ICV proportion comparison of brain regions between 12- and 17-month-old CLN2^R208X/R208X minipigs. The average difference and 95% confidence interval (black circle with error bar in 17 mos minus 12 mos column) do not cross the horizontal line at zero and indicates reliable measurement difference between the cohorts in gray matter (A), CSF (B), putamen (D), and ventricles (F). When the average difference and 95% confidence intervals (black circle with error bar in 17 mos minus 12 mos column) cross the horizontal line at zero as it does for caudate (C) and white matter (E), an effect size equal to zero is possible, and reliable measured difference is unlikely.

Figure 6

ICV proportion comparison of brain regions between 12- and 17-month-old WT miniswine. The average difference and 95% confidence interval (black circle with error bar in 17 mos minus 12 mos column) do not cross the horizontal line at zero and indicates reliable measurement difference between the cohorts in the putamen (D).
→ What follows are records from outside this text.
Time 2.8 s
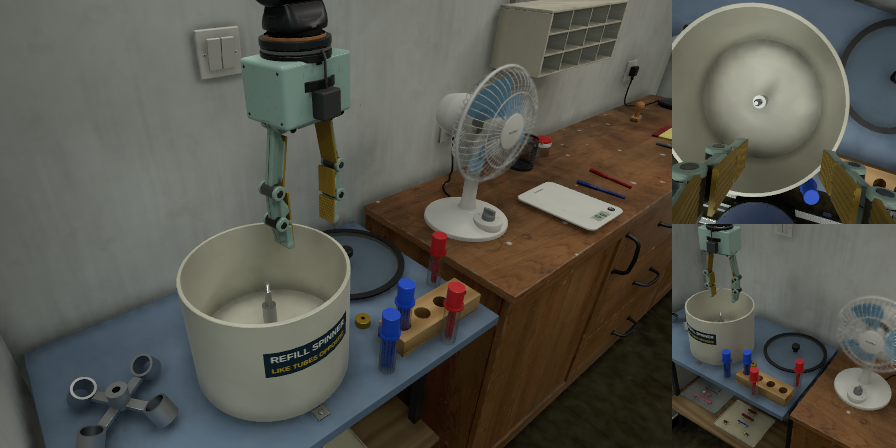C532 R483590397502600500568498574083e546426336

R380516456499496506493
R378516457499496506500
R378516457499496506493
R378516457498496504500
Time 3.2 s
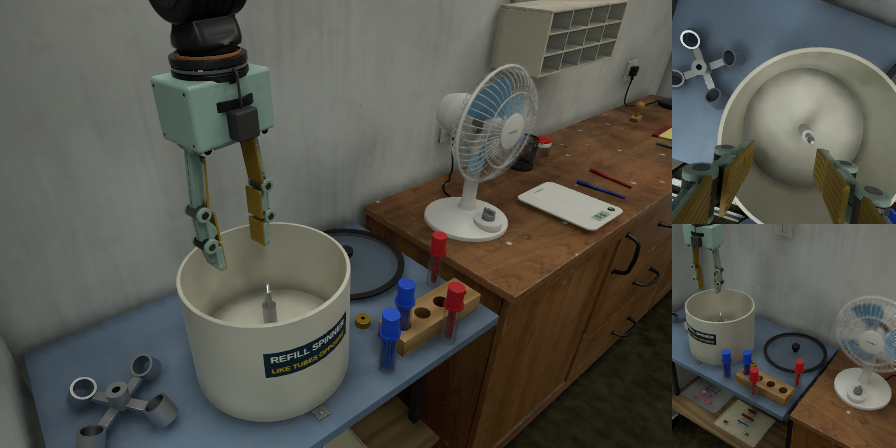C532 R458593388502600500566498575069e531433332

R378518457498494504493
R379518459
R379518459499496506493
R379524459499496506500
When the average difference and 95% confidence intervals (black circle with error bar in 17 mos minus 12 mos column) cross the horizontal line at zero as it does for gray matter (A), CSF (B), caudate (C), white matter (E) and ventricles (F), an effect size equal to zero is possible, and reliable measured difference is unlikely.

Figure 7

Mitochondrial ATP synthase subunit c accumulates in the somatosensory cortex of CLN2^R208X/R208X animals. Subunit c accumulation shown in the somatosensory cortex at 17-months-of-age. Mean ± SEM, Nested t-test. ****p < 0.0001. Scale bar = 200 µm.